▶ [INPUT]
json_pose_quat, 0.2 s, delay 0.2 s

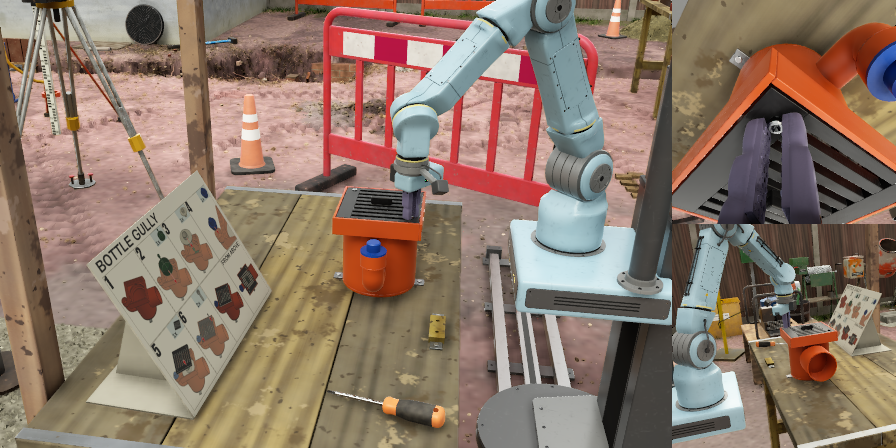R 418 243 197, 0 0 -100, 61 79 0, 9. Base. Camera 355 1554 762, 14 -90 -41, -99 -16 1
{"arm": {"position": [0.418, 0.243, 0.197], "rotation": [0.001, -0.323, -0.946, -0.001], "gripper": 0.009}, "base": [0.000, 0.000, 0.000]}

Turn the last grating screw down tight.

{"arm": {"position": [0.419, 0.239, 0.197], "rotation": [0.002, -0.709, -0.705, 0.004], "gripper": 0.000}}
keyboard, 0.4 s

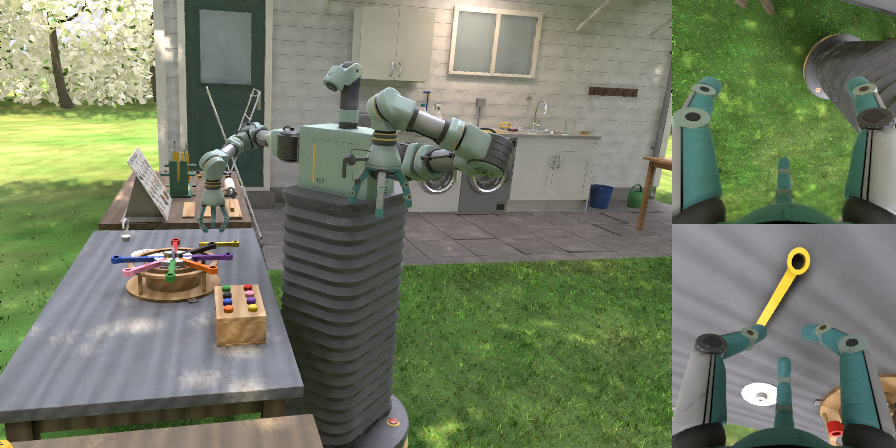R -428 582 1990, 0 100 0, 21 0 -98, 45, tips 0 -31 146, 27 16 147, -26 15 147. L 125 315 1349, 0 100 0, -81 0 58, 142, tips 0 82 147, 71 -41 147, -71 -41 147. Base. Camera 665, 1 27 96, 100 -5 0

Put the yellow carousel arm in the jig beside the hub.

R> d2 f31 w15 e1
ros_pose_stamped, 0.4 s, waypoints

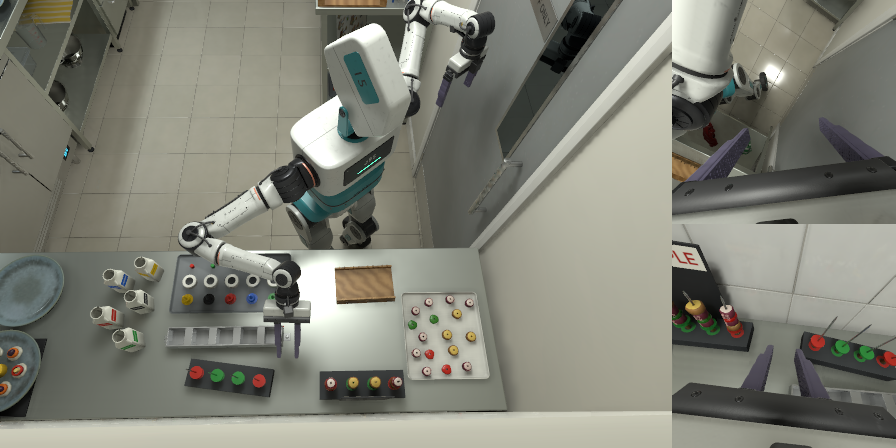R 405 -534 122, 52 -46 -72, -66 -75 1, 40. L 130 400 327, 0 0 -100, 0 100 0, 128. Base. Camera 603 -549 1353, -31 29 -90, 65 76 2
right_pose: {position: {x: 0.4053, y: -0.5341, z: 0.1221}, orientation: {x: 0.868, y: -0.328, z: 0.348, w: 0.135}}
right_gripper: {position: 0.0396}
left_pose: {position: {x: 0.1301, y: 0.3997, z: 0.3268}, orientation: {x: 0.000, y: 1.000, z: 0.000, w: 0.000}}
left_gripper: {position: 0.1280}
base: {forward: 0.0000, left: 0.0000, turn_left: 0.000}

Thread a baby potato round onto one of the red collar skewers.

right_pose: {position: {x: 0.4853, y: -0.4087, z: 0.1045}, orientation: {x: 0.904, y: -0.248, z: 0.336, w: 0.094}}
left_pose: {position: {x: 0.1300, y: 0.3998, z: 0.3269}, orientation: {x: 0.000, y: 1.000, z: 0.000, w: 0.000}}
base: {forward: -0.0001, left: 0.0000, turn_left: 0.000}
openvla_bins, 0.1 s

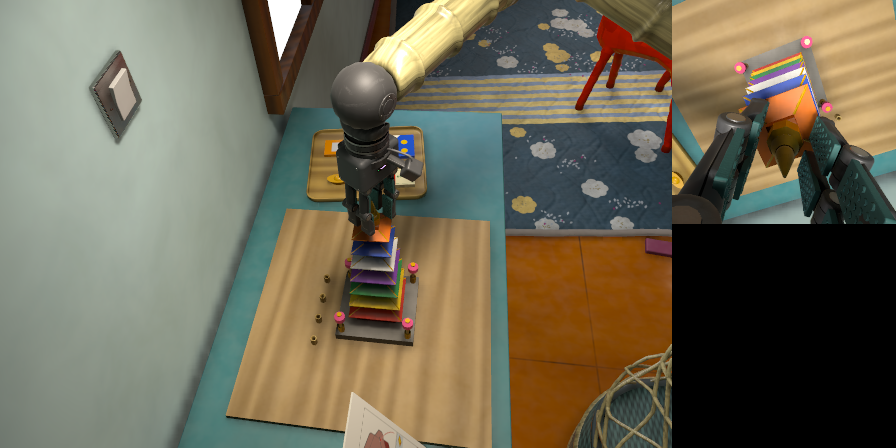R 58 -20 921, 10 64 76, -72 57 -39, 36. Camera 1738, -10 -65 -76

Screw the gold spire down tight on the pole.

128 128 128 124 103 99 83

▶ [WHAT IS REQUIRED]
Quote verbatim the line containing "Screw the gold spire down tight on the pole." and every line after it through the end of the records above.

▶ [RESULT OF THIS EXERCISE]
Screw the gold spire down tight on the pole.

128 128 128 124 103 99 83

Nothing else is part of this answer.